# Thread: Three tasks regarding falling - did I get them right?

1. ## Three tasks regarding falling - did I get them right?

1. A rock was thrown at the angle of 30 degrees against the horizontal surface, being given a velocity $V_0=12m/s$. Find the largest height h and the Z - the range of the throw.
2. Two rocks are falling from a roof. The second one begins its fall when the first one has already covered 30cm. Calculate the distance d between these two rocks after 10 seconds counted from the moment the second rock begins its fall.
3. A marble fell from the height h and covered the last 196,2m in 4 seconds. How long was the marble falling? What height was it falling from?

So my thoughts are:

1. $h_{max}=\frac{v_0^2\cdot\sin^2\alpha}{2g}=\frac{14 4*0,25}{2g}=2m$
$Z=\frac{v_0^2\cdot\sin 2\alpha}{g}=\frac{144\sqrt{3}/2}{9,81}=12m$

2. It turns out second rock will go as follows: $s_2=\frac{at^2}{2}={9,81*100}{2}\approx 490,5m$ - where is there an error here? It seems a little weird to me that the rock will cover almost 500 meters. If it does, though, then we have $0,3=\frac{9,81t^2}{2}$ so $t\approx0,25s$. Then, we know that $v(0,25)=0+9,81*0,25=2,4525m/s$. And finally $s_1=0,3m+2,45*10+\frac{9,81\cdot100}{2}=515,3m$ so they're 24,8 metres apart. Is that OK?

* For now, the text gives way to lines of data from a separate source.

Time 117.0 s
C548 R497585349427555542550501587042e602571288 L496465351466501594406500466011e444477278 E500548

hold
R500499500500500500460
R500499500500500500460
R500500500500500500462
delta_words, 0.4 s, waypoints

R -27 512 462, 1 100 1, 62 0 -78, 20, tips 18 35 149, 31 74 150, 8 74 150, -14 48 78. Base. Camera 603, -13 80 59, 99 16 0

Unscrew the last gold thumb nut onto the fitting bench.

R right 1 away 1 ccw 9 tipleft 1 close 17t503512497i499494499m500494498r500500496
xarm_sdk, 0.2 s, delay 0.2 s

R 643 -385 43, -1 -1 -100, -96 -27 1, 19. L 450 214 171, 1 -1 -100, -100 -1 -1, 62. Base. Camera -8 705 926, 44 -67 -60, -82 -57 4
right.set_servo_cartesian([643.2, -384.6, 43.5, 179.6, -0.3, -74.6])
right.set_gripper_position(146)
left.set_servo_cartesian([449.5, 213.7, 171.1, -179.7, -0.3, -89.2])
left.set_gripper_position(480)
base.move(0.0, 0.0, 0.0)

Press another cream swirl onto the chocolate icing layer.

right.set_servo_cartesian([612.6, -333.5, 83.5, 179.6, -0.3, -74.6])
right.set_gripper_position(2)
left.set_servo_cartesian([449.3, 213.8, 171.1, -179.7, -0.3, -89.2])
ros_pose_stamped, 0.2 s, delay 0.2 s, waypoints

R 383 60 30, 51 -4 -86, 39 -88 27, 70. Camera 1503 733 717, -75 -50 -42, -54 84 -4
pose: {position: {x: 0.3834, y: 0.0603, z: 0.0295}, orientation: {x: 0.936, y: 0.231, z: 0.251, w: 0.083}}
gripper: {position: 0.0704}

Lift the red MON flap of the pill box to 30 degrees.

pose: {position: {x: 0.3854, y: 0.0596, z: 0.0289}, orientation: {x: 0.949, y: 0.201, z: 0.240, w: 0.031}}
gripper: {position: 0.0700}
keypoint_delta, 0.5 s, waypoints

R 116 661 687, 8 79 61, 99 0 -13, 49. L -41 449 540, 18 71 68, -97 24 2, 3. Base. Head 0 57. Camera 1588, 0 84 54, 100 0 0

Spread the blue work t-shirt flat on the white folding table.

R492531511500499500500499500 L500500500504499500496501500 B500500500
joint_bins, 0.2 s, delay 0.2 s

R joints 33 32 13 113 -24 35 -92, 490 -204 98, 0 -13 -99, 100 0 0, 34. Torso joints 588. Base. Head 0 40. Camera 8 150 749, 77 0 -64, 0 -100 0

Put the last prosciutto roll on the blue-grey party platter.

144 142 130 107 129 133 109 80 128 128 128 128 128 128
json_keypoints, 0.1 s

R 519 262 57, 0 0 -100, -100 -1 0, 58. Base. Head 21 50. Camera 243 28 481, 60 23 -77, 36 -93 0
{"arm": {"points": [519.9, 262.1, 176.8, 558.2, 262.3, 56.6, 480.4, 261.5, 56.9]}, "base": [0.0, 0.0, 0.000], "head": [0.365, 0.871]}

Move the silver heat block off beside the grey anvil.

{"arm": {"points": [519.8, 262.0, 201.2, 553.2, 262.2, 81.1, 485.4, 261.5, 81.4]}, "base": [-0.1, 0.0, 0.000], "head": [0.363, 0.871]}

3. How should I approach this? I always end up with two variables ( $v_0, s_0$) which I don't know how to calculate.

2. ## Re: Three tasks regarding falling - did I get them right?

You seem to be plugging numbers into formulas. Do you know where the formulas come from?

3. ## Re: Three tasks regarding falling - did I get them right?

Most of the time I don't. I don't tie my future with physics in any manner but in college I unfortunately have to somehow crawl through it even though it's not really connected to CS which I'm studying. I'm trying to make my best, of course, but I just don't have the time to be really focused on phycisc when there are so many more important - and far more interesting - subjects which I have to pass as well. I'm trying to make some compromise, then.

4. ## Re: Three tasks regarding falling - did I get them right?

1. Well I can tell you that your first answer is correct in terms of formulation but I wouldn't round 1.83m to 2m unless you were told to. Also I'm not sure why you rounded 12.7m down to 12m.

2. Correct. I got 24.6m without rounding error along the way. But your answer should still be acceptable.

$S=-\frac{1}{2}gt^2 + v_0 t + S_0 = -196.2$
Here $S_0=0$ since we are simply covering 196.2m "given the starting velocity $v_0$". So you know that t=4s you can solve for $v_0$. Try and see if you can solve it from there.